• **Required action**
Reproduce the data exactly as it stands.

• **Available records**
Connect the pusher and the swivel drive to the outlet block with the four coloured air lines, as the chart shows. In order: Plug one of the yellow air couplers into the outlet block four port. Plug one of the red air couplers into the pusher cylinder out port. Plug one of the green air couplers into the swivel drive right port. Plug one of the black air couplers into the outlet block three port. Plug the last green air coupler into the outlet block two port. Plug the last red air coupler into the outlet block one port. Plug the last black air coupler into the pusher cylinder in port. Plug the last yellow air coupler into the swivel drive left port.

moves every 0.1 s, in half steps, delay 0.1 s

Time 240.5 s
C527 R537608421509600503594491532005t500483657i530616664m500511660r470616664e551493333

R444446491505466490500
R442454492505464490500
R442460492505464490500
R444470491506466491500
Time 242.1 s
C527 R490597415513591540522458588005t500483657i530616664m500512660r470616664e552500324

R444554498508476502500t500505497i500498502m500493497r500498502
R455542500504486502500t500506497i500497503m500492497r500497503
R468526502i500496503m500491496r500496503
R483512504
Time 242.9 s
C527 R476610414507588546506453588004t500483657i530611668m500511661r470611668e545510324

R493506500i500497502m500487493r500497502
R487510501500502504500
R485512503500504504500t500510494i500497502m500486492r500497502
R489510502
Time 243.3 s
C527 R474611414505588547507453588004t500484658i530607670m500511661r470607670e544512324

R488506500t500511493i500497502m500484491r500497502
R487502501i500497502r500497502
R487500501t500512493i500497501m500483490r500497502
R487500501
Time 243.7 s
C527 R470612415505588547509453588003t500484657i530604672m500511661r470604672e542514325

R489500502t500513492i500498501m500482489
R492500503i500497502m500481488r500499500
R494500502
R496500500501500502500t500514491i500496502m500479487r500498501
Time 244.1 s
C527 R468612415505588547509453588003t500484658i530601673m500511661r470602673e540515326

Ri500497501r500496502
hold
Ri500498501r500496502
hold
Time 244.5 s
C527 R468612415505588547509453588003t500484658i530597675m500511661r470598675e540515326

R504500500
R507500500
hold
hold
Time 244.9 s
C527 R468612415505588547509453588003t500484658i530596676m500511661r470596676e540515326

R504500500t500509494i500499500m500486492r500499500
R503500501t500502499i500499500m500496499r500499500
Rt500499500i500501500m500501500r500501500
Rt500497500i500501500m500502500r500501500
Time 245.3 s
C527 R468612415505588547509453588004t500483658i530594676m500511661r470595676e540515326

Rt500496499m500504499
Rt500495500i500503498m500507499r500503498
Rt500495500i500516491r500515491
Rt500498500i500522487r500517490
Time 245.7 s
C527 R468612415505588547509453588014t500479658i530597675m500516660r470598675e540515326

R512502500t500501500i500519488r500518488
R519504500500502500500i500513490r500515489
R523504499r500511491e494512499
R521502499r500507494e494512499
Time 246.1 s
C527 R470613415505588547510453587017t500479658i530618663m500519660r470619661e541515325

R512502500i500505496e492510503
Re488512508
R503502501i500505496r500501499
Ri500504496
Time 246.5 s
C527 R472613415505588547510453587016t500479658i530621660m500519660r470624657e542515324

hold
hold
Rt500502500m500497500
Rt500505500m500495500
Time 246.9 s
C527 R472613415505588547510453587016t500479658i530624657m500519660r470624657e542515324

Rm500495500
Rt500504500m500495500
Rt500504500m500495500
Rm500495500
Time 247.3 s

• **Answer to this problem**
Connect the pusher and the swivel drive to the outlet block with the four coloured air lines, as the chart shows. In order: Plug one of the yellow air couplers into the outlet block four port. Plug one of the red air couplers into the pusher cylinder out port. Plug one of the green air couplers into the swivel drive right port. Plug one of the black air couplers into the outlet block three port. Plug the last green air coupler into the outlet block two port. Plug the last red air coupler into the outlet block one port. Plug the last black air coupler into the pusher cylinder in port. Plug the last yellow air coupler into the swivel drive left port.

moves every 0.1 s, in half steps, delay 0.1 s

Time 240.5 s
C527 R537608421509600503594491532005t500483657i530616664m500511660r470616664e551493333

R444446491505466490500
R442454492505464490500
R442460492505464490500
R444470491506466491500
Time 242.1 s
C527 R490597415513591540522458588005t500483657i530616664m500512660r470616664e552500324

R444554498508476502500t500505497i500498502m500493497r500498502
R455542500504486502500t500506497i500497503m500492497r500497503
R468526502i500496503m500491496r500496503
R483512504
Time 242.9 s
C527 R476610414507588546506453588004t500483657i530611668m500511661r470611668e545510324

R493506500i500497502m500487493r500497502
R487510501500502504500
R485512503500504504500t500510494i500497502m500486492r500497502
R489510502
Time 243.3 s
C527 R474611414505588547507453588004t500484658i530607670m500511661r470607670e544512324

R488506500t500511493i500497502m500484491r500497502
R487502501i500497502r500497502
R487500501t500512493i500497501m500483490r500497502
R487500501
Time 243.7 s
C527 R470612415505588547509453588003t500484657i530604672m500511661r470604672e542514325

R489500502t500513492i500498501m500482489
R492500503i500497502m500481488r500499500
R494500502
R496500500501500502500t500514491i500496502m500479487r500498501
Time 244.1 s
C527 R468612415505588547509453588003t500484658i530601673m500511661r470602673e540515326

Ri500497501r500496502
hold
Ri500498501r500496502
hold
Time 244.5 s
C527 R468612415505588547509453588003t500484658i530597675m500511661r470598675e540515326

R504500500
R507500500
hold
hold
Time 244.9 s
C527 R468612415505588547509453588003t500484658i530596676m500511661r470596676e540515326

R504500500t500509494i500499500m500486492r500499500
R503500501t500502499i500499500m500496499r500499500
Rt500499500i500501500m500501500r500501500
Rt500497500i500501500m500502500r500501500
Time 245.3 s
C527 R468612415505588547509453588004t500483658i530594676m500511661r470595676e540515326

Rt500496499m500504499
Rt500495500i500503498m500507499r500503498
Rt500495500i500516491r500515491
Rt500498500i500522487r500517490
Time 245.7 s
C527 R468612415505588547509453588014t500479658i530597675m500516660r470598675e540515326

R512502500t500501500i500519488r500518488
R519504500500502500500i500513490r500515489
R523504499r500511491e494512499
R521502499r500507494e494512499
Time 246.1 s
C527 R470613415505588547510453587017t500479658i530618663m500519660r470619661e541515325

R512502500i500505496e492510503
Re488512508
R503502501i500505496r500501499
Ri500504496
Time 246.5 s
C527 R472613415505588547510453587016t500479658i530621660m500519660r470624657e542515324

hold
hold
Rt500502500m500497500
Rt500505500m500495500
Time 246.9 s
C527 R472613415505588547510453587016t500479658i530624657m500519660r470624657e542515324

Rm500495500
Rt500504500m500495500
Rt500504500m500495500
Rm500495500
Time 247.3 s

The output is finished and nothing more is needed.